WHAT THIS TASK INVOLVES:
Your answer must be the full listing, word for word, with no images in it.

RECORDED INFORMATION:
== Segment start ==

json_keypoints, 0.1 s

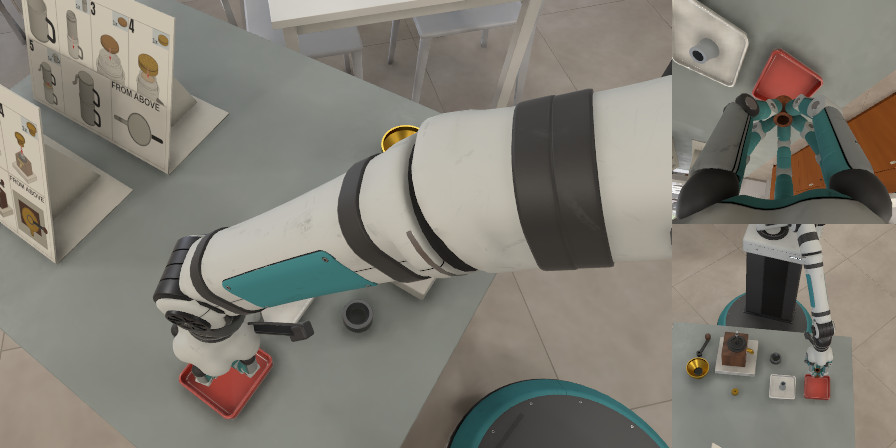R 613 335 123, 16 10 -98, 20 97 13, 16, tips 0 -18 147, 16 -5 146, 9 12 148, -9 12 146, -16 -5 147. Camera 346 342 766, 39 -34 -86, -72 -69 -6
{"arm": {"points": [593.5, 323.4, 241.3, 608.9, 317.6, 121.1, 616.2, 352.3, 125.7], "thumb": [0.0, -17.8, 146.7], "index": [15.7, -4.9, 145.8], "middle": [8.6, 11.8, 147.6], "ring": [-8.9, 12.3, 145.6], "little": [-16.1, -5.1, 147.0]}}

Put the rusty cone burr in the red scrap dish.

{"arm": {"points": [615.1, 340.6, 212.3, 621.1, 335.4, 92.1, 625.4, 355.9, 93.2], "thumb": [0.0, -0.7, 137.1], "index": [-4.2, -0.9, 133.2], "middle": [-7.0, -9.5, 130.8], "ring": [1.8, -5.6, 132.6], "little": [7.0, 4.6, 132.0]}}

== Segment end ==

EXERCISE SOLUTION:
json_keypoints, 0.1 s

R 613 335 123, 16 10 -98, 20 97 13, 16, tips 0 -18 147, 16 -5 146, 9 12 148, -9 12 146, -16 -5 147. Camera 346 342 766, 39 -34 -86, -72 -69 -6
{"arm": {"points": [593.5, 323.4, 241.3, 608.9, 317.6, 121.1, 616.2, 352.3, 125.7], "thumb": [0.0, -17.8, 146.7], "index": [15.7, -4.9, 145.8], "middle": [8.6, 11.8, 147.6], "ring": [-8.9, 12.3, 145.6], "little": [-16.1, -5.1, 147.0]}}

Put the rusty cone burr in the red scrap dish.

{"arm": {"points": [615.1, 340.6, 212.3, 621.1, 335.4, 92.1, 625.4, 355.9, 93.2], "thumb": [0.0, -0.7, 137.1], "index": [-4.2, -0.9, 133.2], "middle": [-7.0, -9.5, 130.8], "ring": [1.8, -5.6, 132.6], "little": [7.0, 4.6, 132.0]}}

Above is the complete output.